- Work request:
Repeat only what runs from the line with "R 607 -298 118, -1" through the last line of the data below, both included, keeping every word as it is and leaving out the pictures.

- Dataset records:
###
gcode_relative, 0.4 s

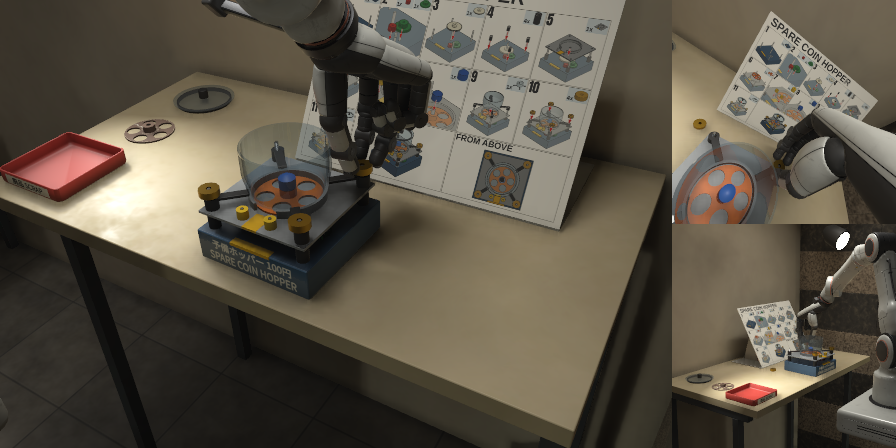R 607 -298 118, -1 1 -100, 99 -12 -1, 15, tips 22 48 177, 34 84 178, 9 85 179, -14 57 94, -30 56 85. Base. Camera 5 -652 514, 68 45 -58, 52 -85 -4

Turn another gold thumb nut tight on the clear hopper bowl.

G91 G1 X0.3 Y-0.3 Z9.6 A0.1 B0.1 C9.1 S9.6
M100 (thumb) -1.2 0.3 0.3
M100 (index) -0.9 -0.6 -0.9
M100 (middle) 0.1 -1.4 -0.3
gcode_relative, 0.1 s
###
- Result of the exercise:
R 607 -298 118, -1 1 -100, 99 -12 -1, 15, tips 22 48 177, 34 84 178, 9 85 179, -14 57 94, -30 56 85. Base. Camera 5 -652 514, 68 45 -58, 52 -85 -4

Turn another gold thumb nut tight on the clear hopper bowl.

G91 G1 X0.3 Y-0.3 Z9.6 A0.1 B0.1 C9.1 S9.6
M100 (thumb) -1.2 0.3 0.3
M100 (index) -0.9 -0.6 -0.9
M100 (middle) 0.1 -1.4 -0.3
gcode_relative, 0.1 s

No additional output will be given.